As at end of September 2021, DHOF comprised 54% of Australian hybrids, followed by 19.4% from the US and 10.7% from Canada, showing reasonable global diversity.

hybrid funds

We don’t have an understanding of the structure of the securities and this can be quite diverse but we do know approximately 40% are sub investment grade, rated in the BB range or lower.

The fund doesn’t list individual securities in its portfolio, making it difficult to understand the types of international companies it invests in.

The fund targets a 3.5 to 4.5% return over cash, and states its objective is to provide a total return after fees that exceeds the RBA cash benchmark.

Also read: Capital Notes – What Are They and Should You Invest?

The inception date for DHOF was 1 March 2020, which was opportune as this was close to the low point in financial markets due to the COVID pandemic. So, the fund can show some very good early returns, see the monthly performance chart below.

More recent returns have been lower with the one month November return -0.8%, which the fund manager attributes almost entirely to movements in the US.

Currently, DHOF invests in 110 securities with an average portfolio yield of 3.95% p.a. It also hedges currency and other risks to help smooth returns.

Fees include a management fee of 0.65% plus a 0.10% administration fee, which includes GST. There are no performance fees.

BetaShares Active Australian Hybrids Fund (ASX:HBRD)

HBRD has grown substantially since inception in November 2017 and now has an impressive $1.5 billion in funds under active management. Unlike DOHF, HBRD is much more concentrated and invests in 37 domestic hybrid market securities, as at 30 November 2021.

Circa 94% of the fund is invested in hybrids (preference shares).

At 30 September 2021, the fund’s top ten holdings included circa 15% to three CBA securities with the CBA PERLS VII the top holding with 7.25% of the portfolio.

On a gross basis, the fund has consistently outperformed its Solactive Australian Hybrid Securities Index, however after fees, returns are lower. Since inception, the fund’s gross return was 4.83%, net 3.89% (0.94% taken in fees) against the index at 4.06%.

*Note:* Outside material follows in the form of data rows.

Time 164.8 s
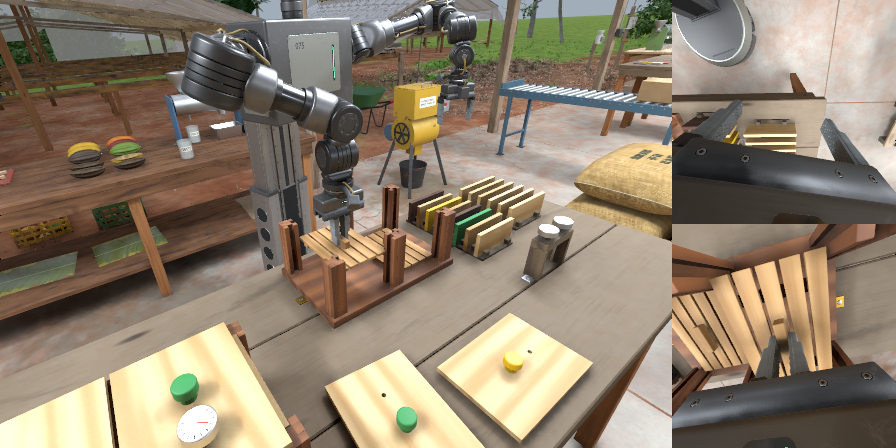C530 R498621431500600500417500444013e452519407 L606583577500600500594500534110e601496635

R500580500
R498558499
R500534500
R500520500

While the fund doesn’t disclose the credit ratings of its portfolio, it would be substantially investment grade and would likely have lower credit risk when compared to DOHF.

Fees include a management fee of 0.55%, an administration fee of 0.10% and a performance fee of 15.5% of performance above the benchmark.

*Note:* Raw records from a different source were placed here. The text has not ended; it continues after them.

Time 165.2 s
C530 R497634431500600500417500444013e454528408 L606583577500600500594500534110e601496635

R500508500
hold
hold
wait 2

Summary of DHOF and HBRD side by side

Even though DHOF and HBRD are both active hybrid ETFs, they are quite different.

Domestic hybrid terms and conditions are quite similar, although some of the terms to maturity have been getting longer.

International hybrids come in many forms. Terms and conditions can vary greatly and an international portfolio would take more work in understanding each individual security.

Income investors might prefer HBRD for its track record of beating its index and monthly payments.

DHOF offers a broader range of securities.

Part of your analysis if you are deciding between the two funds should be whether you expect they would perform similarly in a downturn or not and how liquid your holdings might be if you wanted to access your capital.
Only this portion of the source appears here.